GURU DAN NAKES-Camat Bukit Santuai Pungkap Ketika melihat aktivitas warganya di Desa Tumbang Penyahuan Kecamatan Bukit Santuai (IST)
SAMPIT/TABENGAN.CO.ID-Berada di kawasan pelosok, Pemerintahan Kecamatan Bukit Santuai Kabupaten Kotawaringin Timur (Kotim), terus memperjuangkan usulan terkait kebutuhan tenaga pendidik dan tenaga kesehatan di wilayah itu.
Camat Bukit Santuai Pungkal mengatakan, hingga saat ini pihaknya terus mengusulkan permintaan kepada Pemerintah agar segera mengabulkan permintaan terkait kebutuhan tenaga guru dan kesehatan yang dapat standby di lokasi tersebut.
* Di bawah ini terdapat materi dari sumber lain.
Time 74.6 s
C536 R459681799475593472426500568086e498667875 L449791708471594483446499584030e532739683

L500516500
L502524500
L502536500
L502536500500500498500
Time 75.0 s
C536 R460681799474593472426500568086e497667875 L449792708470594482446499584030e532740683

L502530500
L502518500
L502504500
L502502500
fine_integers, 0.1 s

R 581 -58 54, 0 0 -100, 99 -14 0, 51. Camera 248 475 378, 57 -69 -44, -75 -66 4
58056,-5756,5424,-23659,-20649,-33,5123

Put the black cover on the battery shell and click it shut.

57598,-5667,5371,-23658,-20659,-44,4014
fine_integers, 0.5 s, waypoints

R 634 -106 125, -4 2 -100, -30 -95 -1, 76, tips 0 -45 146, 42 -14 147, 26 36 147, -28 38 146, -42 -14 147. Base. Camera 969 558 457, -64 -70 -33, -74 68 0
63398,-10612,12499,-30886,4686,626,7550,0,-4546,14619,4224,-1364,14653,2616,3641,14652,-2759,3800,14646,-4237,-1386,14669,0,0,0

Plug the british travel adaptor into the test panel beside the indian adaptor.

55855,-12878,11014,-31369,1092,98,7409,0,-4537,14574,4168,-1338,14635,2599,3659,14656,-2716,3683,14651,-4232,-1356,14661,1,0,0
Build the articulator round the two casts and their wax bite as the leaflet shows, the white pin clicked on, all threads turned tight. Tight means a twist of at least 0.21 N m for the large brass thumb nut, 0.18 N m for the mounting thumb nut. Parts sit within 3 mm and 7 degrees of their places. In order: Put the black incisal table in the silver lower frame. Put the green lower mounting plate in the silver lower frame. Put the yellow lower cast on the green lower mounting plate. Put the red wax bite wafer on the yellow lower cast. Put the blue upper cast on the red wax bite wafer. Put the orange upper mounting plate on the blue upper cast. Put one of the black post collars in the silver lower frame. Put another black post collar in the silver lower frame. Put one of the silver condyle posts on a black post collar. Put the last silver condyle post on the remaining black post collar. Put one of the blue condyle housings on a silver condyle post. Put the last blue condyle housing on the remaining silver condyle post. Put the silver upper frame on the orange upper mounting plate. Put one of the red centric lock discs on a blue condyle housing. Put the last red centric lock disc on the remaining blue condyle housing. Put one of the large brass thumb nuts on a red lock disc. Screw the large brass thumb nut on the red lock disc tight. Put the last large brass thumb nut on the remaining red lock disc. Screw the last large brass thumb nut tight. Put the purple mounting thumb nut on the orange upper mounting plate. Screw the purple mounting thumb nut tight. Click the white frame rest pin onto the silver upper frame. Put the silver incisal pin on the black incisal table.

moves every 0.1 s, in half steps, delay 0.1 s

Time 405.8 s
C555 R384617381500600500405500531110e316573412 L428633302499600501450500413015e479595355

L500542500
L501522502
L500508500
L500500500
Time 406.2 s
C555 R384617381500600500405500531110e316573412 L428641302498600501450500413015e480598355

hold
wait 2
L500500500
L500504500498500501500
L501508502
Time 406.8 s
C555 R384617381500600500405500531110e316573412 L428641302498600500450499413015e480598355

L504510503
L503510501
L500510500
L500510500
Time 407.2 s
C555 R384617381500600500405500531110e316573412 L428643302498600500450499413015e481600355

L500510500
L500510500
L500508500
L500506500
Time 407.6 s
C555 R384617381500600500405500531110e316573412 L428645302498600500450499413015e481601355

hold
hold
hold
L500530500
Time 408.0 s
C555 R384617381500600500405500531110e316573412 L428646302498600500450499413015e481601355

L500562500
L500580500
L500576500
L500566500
“Dari tahun ke tahun yang pasti dalam musyawarah perencanaan pembangunan (musrenbang) selalu kita usulkan hal ini. Dengan harapan bisa segera terpenuhi sehingga warga disini juga mendapat pelayanan yang sama seperti di wilayah lainnya,” ujarnya, Selasa (20/9/2022).
Menurutnya, hingga saat ini Bukit Santuai selalu kekurangan tenaga guru, karena beberapa tenaga guru yang berstatus PNS dan sebelumnya ditugaskan di wilayah itu meminta pindah dari lokasi. Beberapa beralasan karena ingin mengikuti suami dan beberapa lain beralasan tidak betah bertugas di pelosok. Sehingga para tenaga pendidik yang bertugas di Bukit Santuai hanyalah guru yang berstatus tenaga honorer dengan jumlah yang minim.
“Hal ini juga berlaku untuk tenaga kesehatan disini. Untuk itu padahal kami sangat membutuhkan keberadaan mereka,”harapnya.
Ia berharap, kedepan permintaan dan usulan tersebut dapat segera terealisasi. Sehingga terjadi pemerataan tenaga pendidik dan kesehatan untuk wilayah di pedalaman. (C-May)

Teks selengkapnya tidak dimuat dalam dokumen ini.